Остается добавить, что позднее, с 1922 по 1925 г., в этом доме жил поэт, переводчик, стиховед, председатель Всероссийского союза поэтов (1925–1927) — Георгий Аркадьевич Шенгели (отсюда переедет в дом напротив, в дом № 15). Наконец, с 1945 по 1991 г. здесь, в коммунальной квартире, жила врач-бальнеолог, искусствовед Надежда Ивановна Катаева-Лыткина (урожд. Лыткина), спасшая этот дом от сноса в 1979 г. и при поддержке Д. С. Лихачева создавшая, открывшая здесь музей «Дом поэта Марины Цветаевой» (1992). Она и стала его первым директором.
52. Борисоглебский пер., 15, стр. 2 (с.), — Ж. — в 1900–1910-е гг. — камер-юнкер Василий Евгеньевич Пигарёв, его жена — Екатерина Ивановна Пигарёва (урожд. Тютчева, внучка поэта) и, с 1911 г., их сын — будущий литературовед, профессор, правнук и биограф поэта Ф. И. Тютчева — Кирилл Васильевич Пигарёв.
Здесь же, но с середины 1920-х гг., располагался Литературно-художественный институт. Ж. — с 1925 по 1938 г., в служебной квартире поэт, переводчик, критик, стиховед и мемуарист, председатель Всероссийского союза поэтов (1925–1927) — Георгий Аркадьевич Шенгели. Здесь у Шенгели бывали в разные годы Волошин, Мандельштам, Ахматова, Липкин, Даниил Андреев, Мария Петровых и др. А в 1929 г. в квартире Шенгели жили некоторое время студенты Литературных курсов при институте — поэт Арсений Александрович Тарковский и Мария Ивановна Вишнякова (ставшие здесь мужем и женой). Это один из первых московских адресов молодого Тарковского и — один из последних, увы, Александра Грина. Грин остановился здесь, у Шенгели, приехав в очередной раз из Крыма.

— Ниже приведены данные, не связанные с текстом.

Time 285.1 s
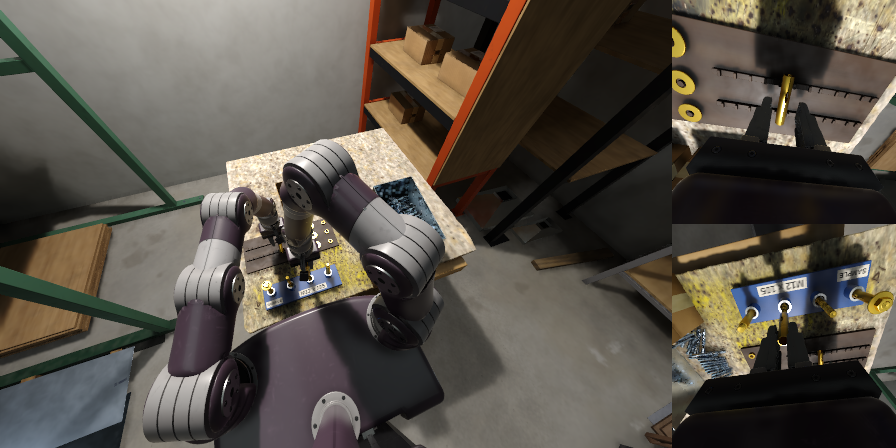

Это были дни, когда Грина уже отказывались печатать в советских изданиях. «Дайте на темы дня», — ругались журналы. А он на «темы дня» не мог, «только на темы души», напишет потом его третья жена Нина. Мариэтта Шагинян искренне убивалась в то время: несчастье и беда Грина, говорила, в том, что он пишет не о «подлинной романтике социализма», а о романтике сказки, да еще с «капиталистическим уклоном». Да, верно, о сказке, только «уклон» ее был общечеловеческим. «Я пишу о бурях, кораблях, любви, о судьбе, тайных путях души и смысле случая», — признается Грин другу. А Нине скажет: «Маленький это капитал на нынешнюю расценку — честность, но он мой… Я человек, никогда не лизавший пяток современности… но я цену себе знаю. Знаю, что мое настоящее будет всегда звучать в сердцах людей, смотрящих в глубь себя… Всякому ли выпадает такое великое счастье — всегда быть самим собой…»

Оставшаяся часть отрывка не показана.